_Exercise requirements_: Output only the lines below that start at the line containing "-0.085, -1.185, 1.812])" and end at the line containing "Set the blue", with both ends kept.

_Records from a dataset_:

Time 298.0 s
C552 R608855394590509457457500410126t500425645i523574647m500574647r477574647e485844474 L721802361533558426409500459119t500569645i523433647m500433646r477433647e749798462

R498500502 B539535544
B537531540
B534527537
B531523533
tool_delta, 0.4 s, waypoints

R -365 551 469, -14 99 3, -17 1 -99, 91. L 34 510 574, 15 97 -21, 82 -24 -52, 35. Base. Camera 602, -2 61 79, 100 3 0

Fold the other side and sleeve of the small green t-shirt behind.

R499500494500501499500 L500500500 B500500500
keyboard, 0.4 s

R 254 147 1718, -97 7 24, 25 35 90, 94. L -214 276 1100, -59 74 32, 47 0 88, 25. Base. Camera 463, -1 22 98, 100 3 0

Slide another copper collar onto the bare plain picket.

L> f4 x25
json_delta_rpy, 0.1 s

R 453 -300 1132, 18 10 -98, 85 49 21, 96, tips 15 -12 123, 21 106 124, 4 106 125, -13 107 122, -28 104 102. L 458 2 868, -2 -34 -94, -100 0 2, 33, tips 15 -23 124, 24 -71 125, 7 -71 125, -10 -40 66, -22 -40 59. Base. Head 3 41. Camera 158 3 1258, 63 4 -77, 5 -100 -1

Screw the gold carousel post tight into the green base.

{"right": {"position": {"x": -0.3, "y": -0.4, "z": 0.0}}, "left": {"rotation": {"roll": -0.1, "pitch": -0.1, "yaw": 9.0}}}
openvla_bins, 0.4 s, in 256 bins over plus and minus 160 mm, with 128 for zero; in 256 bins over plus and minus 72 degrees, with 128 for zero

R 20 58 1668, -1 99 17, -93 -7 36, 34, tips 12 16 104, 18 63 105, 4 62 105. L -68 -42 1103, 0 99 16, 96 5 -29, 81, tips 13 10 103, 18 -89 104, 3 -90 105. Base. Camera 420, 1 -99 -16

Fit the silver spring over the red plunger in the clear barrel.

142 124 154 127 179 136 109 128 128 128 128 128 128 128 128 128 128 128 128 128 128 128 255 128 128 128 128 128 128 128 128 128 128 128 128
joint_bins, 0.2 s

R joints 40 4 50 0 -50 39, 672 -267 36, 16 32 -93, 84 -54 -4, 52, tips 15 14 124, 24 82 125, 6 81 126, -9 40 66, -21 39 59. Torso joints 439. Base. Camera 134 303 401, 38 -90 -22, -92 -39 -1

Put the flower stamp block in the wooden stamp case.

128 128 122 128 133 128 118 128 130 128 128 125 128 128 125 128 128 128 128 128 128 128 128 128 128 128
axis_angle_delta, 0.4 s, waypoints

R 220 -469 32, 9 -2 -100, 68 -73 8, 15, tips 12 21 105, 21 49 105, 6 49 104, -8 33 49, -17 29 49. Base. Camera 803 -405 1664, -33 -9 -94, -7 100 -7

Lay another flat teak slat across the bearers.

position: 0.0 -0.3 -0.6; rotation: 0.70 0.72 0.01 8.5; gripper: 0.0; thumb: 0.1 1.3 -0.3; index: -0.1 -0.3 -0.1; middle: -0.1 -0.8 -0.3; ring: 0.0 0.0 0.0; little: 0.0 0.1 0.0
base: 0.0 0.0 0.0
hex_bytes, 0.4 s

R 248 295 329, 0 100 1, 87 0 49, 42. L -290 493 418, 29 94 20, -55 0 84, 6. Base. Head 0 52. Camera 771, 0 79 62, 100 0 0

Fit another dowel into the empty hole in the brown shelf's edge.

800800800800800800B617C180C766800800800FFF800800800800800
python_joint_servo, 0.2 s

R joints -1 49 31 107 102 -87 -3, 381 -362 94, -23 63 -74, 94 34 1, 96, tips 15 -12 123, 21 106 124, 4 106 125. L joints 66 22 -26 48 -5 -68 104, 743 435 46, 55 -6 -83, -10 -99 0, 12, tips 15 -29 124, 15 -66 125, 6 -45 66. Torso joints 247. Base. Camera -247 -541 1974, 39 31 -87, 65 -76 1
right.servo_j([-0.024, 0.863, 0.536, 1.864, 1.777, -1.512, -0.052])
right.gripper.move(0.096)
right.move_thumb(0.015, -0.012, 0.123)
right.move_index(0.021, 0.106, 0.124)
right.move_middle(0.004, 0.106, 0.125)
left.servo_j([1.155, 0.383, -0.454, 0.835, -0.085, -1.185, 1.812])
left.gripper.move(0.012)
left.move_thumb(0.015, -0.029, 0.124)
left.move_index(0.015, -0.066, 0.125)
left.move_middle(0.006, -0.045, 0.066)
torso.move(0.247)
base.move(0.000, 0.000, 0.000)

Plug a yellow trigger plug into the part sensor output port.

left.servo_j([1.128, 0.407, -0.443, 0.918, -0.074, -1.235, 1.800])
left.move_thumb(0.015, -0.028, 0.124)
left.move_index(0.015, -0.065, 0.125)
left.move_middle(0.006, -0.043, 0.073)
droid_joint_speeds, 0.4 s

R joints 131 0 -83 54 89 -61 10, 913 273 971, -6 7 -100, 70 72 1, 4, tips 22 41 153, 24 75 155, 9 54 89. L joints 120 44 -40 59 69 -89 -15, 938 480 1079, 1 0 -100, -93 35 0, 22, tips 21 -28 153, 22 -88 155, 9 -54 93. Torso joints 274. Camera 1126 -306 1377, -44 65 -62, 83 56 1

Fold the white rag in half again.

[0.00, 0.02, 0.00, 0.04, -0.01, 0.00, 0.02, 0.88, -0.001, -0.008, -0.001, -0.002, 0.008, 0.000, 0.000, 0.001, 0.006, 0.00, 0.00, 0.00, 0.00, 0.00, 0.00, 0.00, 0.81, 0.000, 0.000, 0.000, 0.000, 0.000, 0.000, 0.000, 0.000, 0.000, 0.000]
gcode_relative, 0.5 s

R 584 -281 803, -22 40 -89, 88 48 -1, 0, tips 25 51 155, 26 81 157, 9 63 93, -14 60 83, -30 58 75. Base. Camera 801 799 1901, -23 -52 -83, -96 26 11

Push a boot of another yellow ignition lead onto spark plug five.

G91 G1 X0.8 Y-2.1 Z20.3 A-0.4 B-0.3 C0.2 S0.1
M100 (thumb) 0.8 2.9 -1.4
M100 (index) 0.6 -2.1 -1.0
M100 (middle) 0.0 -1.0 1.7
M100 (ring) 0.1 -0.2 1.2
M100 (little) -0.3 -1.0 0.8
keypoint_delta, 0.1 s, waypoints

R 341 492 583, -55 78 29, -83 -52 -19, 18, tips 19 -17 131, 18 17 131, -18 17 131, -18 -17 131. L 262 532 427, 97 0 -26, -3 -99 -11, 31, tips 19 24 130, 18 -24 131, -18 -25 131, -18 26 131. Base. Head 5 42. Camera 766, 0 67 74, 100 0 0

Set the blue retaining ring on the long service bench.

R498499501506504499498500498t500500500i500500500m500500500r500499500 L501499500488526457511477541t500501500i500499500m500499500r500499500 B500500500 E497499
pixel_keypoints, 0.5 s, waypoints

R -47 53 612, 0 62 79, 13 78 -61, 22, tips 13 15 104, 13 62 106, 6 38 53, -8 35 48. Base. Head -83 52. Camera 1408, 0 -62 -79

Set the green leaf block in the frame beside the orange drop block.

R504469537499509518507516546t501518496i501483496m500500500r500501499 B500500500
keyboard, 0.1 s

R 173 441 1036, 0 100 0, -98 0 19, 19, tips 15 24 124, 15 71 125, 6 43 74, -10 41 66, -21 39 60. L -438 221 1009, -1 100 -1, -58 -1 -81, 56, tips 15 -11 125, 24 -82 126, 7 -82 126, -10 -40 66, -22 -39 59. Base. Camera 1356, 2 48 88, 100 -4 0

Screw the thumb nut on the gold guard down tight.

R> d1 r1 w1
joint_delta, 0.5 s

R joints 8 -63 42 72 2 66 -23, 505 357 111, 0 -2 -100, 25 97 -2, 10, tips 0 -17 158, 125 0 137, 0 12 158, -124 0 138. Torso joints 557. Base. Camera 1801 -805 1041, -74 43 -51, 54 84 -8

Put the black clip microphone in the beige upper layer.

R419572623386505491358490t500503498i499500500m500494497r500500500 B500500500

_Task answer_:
left.servo_j([1.155, 0.383, -0.454, 0.835, -0.085, -1.185, 1.812])
left.gripper.move(0.012)
left.move_thumb(0.015, -0.029, 0.124)
left.move_index(0.015, -0.066, 0.125)
left.move_middle(0.006, -0.045, 0.066)
torso.move(0.247)
base.move(0.000, 0.000, 0.000)

Plug a yellow trigger plug into the part sensor output port.

left.servo_j([1.128, 0.407, -0.443, 0.918, -0.074, -1.235, 1.800])
left.move_thumb(0.015, -0.028, 0.124)
left.move_index(0.015, -0.065, 0.125)
left.move_middle(0.006, -0.043, 0.073)
droid_joint_speeds, 0.4 s

R joints 131 0 -83 54 89 -61 10, 913 273 971, -6 7 -100, 70 72 1, 4, tips 22 41 153, 24 75 155, 9 54 89. L joints 120 44 -40 59 69 -89 -15, 938 480 1079, 1 0 -100, -93 35 0, 22, tips 21 -28 153, 22 -88 155, 9 -54 93. Torso joints 274. Camera 1126 -306 1377, -44 65 -62, 83 56 1

Fold the white rag in half again.

[0.00, 0.02, 0.00, 0.04, -0.01, 0.00, 0.02, 0.88, -0.001, -0.008, -0.001, -0.002, 0.008, 0.000, 0.000, 0.001, 0.006, 0.00, 0.00, 0.00, 0.00, 0.00, 0.00, 0.00, 0.81, 0.000, 0.000, 0.000, 0.000, 0.000, 0.000, 0.000, 0.000, 0.000, 0.000]
gcode_relative, 0.5 s

R 584 -281 803, -22 40 -89, 88 48 -1, 0, tips 25 51 155, 26 81 157, 9 63 93, -14 60 83, -30 58 75. Base. Camera 801 799 1901, -23 -52 -83, -96 26 11

Push a boot of another yellow ignition lead onto spark plug five.

G91 G1 X0.8 Y-2.1 Z20.3 A-0.4 B-0.3 C0.2 S0.1
M100 (thumb) 0.8 2.9 -1.4
M100 (index) 0.6 -2.1 -1.0
M100 (middle) 0.0 -1.0 1.7
M100 (ring) 0.1 -0.2 1.2
M100 (little) -0.3 -1.0 0.8
keypoint_delta, 0.1 s, waypoints

R 341 492 583, -55 78 29, -83 -52 -19, 18, tips 19 -17 131, 18 17 131, -18 17 131, -18 -17 131. L 262 532 427, 97 0 -26, -3 -99 -11, 31, tips 19 24 130, 18 -24 131, -18 -25 131, -18 26 131. Base. Head 5 42. Camera 766, 0 67 74, 100 0 0

Set the blue retaining ring on the long service bench.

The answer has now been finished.